What about your marriage?

What does it do to you as an individual and to you both as a couple when you go too long without having sex?

I will speak from my own experience, but I imagine some of these ring true for you, too.

5 Signs I’ve Gone Too Long Without Sex

1. I lose patience quicker when I’ve gone too long without sex.

While every Hallmark movie would lead us to believe marriage is an endless slumber party of bliss, you and I both know that marriage requires a boatload of grace.

It’s mind boggling the coordination and cat-like reflexes needed to run a household. And if you managed to replicate a Mini-Me or two (or three or four or more), those creatures have an uncanny propensity to sabotage all your cat-like reflexes.

Oh for the love.

Add to the mix jobs and financial issues and needy relatives and volunteer commitments and lawns that need mowing and fridges that need filling.

When we commit our lives to one another in marriage, we are committing to swimming upstream for longer than we ever could have imagined. I’ve yet to meet any married person who would argue otherwise.

I don’t know about you, but I found out fairly quickly that if my husband and I were going to do marriage well, we needed to develop incredible muscle memory on what it means to extend grace.

So it shouldn’t be a shock at all that when my husband and I go too long without sexual connection, my grace and patience plummet. The very grace I need to extend in legitimate “grace deserving” situations evaporates. Nada. Kaput. I’ve got nothing.

Sex isn’t just good for my body. It’s literally good for my home and the life we are managing together. Like I always say… I like my husband better after we make love. It’s easier to extend grace to the man I like, not just the man I love.

2. I feel stressed when I’ve gone too long without sex.

Speaking of my body, though, I find sex incredibly relaxing. I physically and emotionally feel better after we make love. I like being touched and held and pursued sexually, so the longer I go without that, the more stressed I become. There is a direct correlation I could recognize a mile away.

Research upon research has proven that when we enjoy sexual connection with our spouse, it benefits us physically and emotionally. Oxytocin rises. Cortisol goes down. We feel tingly. Orgasm isn’t just about bonding, it’s also about a release — a release no one word could adequately describe. We just know.

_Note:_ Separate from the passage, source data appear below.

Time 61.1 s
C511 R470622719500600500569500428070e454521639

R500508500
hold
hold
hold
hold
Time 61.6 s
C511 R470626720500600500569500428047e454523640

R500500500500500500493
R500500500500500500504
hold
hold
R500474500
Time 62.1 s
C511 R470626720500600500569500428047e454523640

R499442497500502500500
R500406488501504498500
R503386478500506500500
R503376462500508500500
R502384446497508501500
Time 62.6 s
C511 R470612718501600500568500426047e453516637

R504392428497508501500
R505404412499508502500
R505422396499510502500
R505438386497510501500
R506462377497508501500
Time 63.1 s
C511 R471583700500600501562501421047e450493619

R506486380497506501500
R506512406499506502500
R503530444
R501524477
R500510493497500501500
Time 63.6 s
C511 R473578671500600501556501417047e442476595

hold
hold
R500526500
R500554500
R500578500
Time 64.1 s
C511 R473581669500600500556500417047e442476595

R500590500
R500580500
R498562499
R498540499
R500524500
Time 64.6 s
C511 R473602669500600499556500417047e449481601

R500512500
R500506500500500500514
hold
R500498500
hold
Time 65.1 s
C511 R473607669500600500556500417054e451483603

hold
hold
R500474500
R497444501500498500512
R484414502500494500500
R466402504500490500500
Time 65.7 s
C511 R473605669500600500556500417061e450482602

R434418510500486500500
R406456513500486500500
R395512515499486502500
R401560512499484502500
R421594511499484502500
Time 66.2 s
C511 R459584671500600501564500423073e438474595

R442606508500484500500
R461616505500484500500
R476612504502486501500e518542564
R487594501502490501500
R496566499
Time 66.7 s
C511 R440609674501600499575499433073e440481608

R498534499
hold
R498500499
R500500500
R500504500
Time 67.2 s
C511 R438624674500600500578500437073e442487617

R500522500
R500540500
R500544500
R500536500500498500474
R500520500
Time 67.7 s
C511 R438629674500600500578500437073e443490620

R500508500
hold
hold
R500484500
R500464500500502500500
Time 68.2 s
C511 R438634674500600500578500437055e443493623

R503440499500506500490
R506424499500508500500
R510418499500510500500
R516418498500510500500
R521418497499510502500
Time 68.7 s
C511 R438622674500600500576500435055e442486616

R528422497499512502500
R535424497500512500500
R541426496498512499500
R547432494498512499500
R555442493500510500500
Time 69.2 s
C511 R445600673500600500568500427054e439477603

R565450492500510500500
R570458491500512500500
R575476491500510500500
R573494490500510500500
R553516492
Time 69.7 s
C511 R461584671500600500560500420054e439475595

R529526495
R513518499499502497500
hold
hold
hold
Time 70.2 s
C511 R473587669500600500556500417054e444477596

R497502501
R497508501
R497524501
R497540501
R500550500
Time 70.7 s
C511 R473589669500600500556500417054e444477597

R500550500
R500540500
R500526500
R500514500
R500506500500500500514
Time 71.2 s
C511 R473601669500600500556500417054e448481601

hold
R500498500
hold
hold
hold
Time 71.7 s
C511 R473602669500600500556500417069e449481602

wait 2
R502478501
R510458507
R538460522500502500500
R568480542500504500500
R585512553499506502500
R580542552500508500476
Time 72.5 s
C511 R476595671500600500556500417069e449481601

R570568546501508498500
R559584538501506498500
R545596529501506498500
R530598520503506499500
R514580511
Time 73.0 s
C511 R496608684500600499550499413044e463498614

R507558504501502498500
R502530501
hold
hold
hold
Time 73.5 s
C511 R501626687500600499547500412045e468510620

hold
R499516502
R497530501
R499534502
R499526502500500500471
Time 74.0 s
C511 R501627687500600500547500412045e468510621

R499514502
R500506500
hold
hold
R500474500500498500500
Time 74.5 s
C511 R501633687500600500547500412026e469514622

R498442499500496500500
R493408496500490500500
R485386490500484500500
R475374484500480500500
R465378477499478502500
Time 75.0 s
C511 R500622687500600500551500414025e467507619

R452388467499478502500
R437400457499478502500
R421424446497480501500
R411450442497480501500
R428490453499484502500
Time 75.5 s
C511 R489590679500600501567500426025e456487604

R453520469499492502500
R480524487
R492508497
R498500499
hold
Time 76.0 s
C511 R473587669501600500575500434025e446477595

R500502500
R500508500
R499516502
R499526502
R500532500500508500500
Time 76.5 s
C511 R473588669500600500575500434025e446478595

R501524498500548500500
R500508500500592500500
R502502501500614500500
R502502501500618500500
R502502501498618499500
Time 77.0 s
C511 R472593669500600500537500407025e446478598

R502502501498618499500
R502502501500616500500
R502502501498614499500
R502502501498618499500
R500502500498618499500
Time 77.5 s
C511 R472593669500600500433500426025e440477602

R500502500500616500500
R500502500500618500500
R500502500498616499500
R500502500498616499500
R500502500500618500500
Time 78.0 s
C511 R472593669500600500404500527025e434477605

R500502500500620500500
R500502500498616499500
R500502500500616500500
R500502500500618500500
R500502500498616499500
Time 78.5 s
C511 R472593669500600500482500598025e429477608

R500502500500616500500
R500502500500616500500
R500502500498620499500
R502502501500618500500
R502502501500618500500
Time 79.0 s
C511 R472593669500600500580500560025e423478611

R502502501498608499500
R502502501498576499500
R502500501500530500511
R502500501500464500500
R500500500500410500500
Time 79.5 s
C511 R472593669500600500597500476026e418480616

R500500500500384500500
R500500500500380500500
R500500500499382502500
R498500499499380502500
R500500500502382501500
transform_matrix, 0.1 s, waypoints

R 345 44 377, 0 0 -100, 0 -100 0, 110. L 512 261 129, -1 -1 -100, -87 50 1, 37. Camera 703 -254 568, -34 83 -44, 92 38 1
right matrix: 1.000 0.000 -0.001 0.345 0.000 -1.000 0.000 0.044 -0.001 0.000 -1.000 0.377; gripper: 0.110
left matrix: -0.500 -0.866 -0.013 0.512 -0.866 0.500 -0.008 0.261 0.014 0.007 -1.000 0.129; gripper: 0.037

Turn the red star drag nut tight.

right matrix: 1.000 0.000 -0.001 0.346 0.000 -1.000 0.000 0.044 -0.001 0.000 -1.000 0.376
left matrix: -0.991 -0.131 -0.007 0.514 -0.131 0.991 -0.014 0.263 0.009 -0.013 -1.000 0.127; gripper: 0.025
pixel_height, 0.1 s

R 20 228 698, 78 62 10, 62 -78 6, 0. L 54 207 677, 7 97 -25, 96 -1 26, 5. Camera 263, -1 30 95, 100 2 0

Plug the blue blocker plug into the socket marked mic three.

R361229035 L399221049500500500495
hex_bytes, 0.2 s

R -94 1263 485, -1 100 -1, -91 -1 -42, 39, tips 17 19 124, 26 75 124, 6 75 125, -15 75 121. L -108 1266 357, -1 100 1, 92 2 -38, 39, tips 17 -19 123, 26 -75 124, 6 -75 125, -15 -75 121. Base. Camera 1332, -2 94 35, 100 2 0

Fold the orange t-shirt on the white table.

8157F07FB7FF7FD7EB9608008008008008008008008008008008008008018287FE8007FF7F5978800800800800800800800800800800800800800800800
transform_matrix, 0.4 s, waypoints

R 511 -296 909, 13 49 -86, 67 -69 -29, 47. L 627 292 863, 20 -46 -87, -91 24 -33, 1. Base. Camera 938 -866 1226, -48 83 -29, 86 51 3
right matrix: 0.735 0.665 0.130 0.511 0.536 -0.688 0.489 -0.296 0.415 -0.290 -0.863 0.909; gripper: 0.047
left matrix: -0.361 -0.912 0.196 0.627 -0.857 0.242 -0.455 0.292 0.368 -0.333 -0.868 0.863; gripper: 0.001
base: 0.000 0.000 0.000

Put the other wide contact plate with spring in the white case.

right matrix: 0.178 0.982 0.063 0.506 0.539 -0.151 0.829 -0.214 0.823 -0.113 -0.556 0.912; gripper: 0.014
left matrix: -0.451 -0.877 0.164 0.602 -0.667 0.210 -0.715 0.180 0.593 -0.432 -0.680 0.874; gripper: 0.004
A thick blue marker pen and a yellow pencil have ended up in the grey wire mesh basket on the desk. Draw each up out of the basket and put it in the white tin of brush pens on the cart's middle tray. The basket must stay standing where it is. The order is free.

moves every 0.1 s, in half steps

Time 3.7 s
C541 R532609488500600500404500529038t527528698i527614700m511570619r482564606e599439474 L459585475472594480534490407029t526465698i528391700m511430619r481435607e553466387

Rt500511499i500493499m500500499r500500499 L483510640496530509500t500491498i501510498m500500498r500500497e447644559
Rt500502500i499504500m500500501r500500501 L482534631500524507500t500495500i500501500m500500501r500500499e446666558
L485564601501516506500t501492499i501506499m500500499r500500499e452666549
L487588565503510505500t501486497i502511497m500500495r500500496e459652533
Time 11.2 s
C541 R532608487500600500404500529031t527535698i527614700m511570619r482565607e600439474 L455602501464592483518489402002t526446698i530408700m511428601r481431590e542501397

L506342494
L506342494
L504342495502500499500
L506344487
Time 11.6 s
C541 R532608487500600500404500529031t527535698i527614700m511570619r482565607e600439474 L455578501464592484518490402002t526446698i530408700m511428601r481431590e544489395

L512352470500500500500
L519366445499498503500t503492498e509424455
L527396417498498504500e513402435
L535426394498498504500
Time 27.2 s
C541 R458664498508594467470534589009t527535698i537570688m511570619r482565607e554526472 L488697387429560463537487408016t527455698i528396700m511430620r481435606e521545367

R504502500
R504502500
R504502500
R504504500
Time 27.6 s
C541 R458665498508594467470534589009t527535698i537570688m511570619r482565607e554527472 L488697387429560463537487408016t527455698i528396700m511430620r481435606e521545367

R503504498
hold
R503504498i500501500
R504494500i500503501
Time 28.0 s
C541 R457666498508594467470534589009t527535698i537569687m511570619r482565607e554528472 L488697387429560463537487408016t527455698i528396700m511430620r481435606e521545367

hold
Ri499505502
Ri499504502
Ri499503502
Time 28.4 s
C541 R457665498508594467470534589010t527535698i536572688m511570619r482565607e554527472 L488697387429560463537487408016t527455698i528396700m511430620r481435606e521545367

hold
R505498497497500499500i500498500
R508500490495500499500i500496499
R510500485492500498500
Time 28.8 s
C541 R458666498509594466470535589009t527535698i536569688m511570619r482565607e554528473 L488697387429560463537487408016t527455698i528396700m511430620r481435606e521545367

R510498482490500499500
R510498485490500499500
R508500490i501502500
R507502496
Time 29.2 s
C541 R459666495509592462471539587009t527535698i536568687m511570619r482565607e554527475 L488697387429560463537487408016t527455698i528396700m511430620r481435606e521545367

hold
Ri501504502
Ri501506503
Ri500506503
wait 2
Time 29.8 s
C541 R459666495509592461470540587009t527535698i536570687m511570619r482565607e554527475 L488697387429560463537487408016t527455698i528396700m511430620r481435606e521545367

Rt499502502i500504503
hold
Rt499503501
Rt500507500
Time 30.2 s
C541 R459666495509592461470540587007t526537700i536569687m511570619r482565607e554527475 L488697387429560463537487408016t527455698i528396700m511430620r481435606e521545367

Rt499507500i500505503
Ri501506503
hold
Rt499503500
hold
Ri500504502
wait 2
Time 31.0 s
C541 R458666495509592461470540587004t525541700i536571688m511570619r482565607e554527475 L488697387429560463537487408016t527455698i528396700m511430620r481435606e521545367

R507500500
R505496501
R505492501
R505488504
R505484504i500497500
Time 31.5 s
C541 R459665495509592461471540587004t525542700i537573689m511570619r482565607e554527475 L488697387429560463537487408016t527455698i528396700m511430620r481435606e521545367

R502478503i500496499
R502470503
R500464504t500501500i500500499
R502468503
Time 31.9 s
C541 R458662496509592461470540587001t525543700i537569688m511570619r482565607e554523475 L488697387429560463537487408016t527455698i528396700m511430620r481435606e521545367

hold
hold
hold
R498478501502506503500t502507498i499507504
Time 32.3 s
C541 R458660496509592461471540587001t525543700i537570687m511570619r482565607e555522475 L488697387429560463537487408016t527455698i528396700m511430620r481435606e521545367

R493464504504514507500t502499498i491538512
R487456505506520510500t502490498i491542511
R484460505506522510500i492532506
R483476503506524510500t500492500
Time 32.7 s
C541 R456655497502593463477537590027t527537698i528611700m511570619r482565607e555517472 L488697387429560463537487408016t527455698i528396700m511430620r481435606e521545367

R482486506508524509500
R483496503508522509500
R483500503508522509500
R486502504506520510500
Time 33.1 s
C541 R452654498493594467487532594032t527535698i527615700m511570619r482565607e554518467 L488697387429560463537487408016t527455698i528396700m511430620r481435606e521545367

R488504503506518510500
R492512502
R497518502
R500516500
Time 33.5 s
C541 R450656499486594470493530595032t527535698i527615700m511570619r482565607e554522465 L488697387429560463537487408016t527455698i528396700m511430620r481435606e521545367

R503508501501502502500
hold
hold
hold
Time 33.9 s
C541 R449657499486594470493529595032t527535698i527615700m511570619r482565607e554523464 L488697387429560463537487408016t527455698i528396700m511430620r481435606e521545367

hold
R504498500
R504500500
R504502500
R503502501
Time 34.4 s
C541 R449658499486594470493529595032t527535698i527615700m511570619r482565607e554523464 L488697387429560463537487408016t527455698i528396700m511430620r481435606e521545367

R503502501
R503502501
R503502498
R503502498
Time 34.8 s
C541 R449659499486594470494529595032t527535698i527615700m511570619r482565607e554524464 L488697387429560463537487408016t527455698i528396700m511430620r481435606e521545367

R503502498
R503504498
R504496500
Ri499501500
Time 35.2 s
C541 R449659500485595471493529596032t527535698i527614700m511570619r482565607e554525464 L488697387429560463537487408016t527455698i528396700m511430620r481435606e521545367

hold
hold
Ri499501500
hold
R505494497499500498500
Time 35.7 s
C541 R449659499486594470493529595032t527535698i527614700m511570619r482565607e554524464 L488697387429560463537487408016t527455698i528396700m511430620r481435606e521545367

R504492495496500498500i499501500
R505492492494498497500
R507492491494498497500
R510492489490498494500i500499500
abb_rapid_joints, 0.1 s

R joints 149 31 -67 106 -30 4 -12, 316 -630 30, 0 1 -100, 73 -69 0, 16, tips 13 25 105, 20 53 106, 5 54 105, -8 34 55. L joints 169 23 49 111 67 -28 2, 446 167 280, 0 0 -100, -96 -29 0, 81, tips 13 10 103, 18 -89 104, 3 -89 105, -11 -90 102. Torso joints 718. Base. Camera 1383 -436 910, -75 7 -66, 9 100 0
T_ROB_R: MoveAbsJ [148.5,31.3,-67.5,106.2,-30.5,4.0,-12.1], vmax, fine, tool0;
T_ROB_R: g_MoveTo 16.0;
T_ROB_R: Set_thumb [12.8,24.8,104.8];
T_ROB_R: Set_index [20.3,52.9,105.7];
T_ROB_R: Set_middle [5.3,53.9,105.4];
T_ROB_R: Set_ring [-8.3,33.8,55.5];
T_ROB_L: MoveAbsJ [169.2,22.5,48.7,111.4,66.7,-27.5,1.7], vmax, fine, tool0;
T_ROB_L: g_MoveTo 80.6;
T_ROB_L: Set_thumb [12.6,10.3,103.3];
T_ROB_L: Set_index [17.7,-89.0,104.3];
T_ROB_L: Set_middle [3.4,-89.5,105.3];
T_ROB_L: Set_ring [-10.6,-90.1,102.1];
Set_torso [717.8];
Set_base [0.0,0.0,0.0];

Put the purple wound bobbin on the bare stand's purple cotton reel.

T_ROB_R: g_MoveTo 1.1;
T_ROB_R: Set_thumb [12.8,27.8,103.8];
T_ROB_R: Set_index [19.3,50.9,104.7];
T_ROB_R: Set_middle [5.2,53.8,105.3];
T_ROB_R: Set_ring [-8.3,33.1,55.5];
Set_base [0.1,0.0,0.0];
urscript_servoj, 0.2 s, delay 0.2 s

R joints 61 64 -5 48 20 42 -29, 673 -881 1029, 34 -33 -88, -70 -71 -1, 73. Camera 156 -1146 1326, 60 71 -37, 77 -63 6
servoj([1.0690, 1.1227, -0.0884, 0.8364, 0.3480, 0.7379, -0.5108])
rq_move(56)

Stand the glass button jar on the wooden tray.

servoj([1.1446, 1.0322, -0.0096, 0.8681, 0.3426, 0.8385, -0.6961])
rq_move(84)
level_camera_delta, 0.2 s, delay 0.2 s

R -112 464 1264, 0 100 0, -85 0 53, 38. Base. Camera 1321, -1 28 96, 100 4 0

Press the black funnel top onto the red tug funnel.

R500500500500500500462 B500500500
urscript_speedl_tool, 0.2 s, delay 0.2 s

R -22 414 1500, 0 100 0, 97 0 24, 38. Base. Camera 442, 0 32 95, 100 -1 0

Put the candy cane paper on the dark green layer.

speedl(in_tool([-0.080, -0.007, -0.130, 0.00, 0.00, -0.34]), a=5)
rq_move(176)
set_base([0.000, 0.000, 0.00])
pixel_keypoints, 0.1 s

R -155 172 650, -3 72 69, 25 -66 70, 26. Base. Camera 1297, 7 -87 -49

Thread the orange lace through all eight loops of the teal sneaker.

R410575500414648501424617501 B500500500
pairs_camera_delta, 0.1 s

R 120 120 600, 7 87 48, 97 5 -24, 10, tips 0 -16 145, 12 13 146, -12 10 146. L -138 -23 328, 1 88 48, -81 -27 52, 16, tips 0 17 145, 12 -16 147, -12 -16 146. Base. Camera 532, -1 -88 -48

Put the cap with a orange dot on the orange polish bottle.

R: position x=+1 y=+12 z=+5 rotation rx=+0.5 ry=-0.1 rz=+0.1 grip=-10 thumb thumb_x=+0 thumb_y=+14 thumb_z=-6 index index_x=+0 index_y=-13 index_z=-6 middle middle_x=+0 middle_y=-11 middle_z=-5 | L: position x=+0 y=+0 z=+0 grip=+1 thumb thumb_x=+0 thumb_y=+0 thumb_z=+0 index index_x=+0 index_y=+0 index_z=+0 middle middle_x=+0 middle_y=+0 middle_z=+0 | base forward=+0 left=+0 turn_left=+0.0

Sure, some stress in life is normal and actually motivating. But persistent sustained agonizing stress never did anyone any good. And yes, there are many ways to relieve stress (exercise, counseling, hobbies, journaling, meditation, talking with a friend.)

Married people have those stress-relieving opportunities too, but what sets marriage apart from all other relationships is that it is a covenant relationship that includes sex. Not as an option, but as an intricate part. Even couples who physically cannot have intercourse for medical or other reasons are still afforded sensual touch and, in some cases, the ability to still reach orgasm.

I think God knew that the very nature of marriage is a hotbed of messy stress, so He gave us a way to keep some of that stress at bay. Get naked with each other as often as possible. Keep the stress at bay. I know it works for me.

3. I am more tempted to masturbate in secret when I’ve gone too long without sex.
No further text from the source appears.